This work addresses the instability of On-Policy Distillation (OPD) caused by high-variance single-sample Monte Carlo gradient estimates and the absence of effective stabilization mechanisms. The authors formalize OPD as a policy gradient reinforcement learning problem and propose vOPD, which introduces a closed-form value function baseline to reduce gradient variance while preserving unbiasedness. This baseline is constructed from per-token negative reverse KL divergences, requiring no additional critic network or inference overhead, and naturally supports an efficient top-k sparse approximation. Experimental results demonstrate that vOPD significantly outperforms the original OPD on mathematical and scientific reasoning benchmarks, achieving performance comparable to computationally expensive full-vocabulary methods while enabling efficient and stable distillation training.

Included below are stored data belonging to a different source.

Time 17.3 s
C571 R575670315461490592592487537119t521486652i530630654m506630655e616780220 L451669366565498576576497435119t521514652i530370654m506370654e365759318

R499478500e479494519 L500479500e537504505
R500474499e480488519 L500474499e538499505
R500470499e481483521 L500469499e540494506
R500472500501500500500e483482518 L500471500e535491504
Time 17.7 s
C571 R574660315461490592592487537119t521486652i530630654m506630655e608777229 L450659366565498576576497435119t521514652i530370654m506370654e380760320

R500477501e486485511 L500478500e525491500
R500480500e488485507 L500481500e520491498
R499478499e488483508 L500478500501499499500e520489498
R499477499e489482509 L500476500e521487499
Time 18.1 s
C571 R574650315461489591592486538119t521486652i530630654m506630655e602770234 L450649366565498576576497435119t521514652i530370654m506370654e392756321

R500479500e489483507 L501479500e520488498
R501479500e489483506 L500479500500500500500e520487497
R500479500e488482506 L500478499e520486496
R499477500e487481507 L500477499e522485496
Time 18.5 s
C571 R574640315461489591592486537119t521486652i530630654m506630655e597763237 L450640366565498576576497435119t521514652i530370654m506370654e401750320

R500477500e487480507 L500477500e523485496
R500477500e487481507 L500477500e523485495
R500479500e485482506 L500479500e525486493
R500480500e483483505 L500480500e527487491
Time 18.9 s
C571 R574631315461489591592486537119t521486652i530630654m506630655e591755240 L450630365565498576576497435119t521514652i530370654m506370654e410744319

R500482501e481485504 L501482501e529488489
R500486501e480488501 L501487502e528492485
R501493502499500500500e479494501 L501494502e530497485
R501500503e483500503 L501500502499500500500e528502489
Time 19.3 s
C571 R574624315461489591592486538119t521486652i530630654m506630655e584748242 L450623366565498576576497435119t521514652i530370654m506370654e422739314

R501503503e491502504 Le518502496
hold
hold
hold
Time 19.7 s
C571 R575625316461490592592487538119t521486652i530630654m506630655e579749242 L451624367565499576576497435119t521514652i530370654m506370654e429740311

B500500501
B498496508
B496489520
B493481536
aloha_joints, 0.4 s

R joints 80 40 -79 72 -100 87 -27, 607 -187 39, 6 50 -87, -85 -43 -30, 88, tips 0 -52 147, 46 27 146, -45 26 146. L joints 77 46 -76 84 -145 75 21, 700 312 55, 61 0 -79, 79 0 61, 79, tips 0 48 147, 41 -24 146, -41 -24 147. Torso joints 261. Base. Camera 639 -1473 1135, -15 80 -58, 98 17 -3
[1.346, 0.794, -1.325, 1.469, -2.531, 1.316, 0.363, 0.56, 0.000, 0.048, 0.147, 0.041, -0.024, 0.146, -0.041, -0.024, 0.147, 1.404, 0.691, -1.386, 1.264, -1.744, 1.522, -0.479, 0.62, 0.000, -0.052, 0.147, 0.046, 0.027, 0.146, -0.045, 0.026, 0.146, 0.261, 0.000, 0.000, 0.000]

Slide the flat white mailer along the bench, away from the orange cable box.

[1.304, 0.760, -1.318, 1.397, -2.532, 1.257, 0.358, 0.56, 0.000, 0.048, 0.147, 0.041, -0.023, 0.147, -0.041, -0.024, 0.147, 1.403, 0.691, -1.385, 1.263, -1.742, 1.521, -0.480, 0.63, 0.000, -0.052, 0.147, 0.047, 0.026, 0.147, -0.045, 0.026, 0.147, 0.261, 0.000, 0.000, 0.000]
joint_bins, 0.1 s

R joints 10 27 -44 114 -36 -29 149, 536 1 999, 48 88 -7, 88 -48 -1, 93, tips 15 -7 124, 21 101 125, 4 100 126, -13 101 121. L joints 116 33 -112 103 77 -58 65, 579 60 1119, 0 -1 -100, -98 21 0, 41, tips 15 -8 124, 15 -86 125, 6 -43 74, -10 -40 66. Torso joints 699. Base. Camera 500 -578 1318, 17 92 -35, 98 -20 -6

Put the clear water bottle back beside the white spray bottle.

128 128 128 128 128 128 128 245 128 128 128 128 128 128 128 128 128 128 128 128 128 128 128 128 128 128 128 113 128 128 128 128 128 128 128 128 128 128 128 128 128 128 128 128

On-Policy Distillation (OPD) has emerged as a dominant post-training paradigm for large language models, especially for reasoning domains. However, OPD remains unstable in practice due to the high gradient variance of its single-sample Monte Carlo estimator, and recipes for stable training are still immature. We propose vOPD (On-Policy Distillation with a control variate baseline), which casts OPD as policy-gradient RL and stabilizes it by introducing a control variate baseline-canonically a value function -- from the RL literature. We show that the OPD value function admits a closed form as the per-token negative reverse KL divergence between the student and the teacher, available directly from the already-computed forward pass with no additional critic or inference. Existing stabilization methods either compute the full token-level reverse KL over the entire vocabulary, adding significant overhead, or restrict it to a top-k support, biasing the objective. vOPD instead preserves the lightweight single-sample estimator, subtracting the value function as a detached baseline to keep the gradient unbiased while reducing variance. Furthermore, we show that a top-k approximation of the baseline further lowers cost without compromising performance. Across mathematical and scientific reasoning benchmarks, vOPD consistently outperforms vanilla OPD and matches the most expensive full-vocabulary baseline, offering an efficient stabilization of On-Policy Distillation through principled RL variance reduction.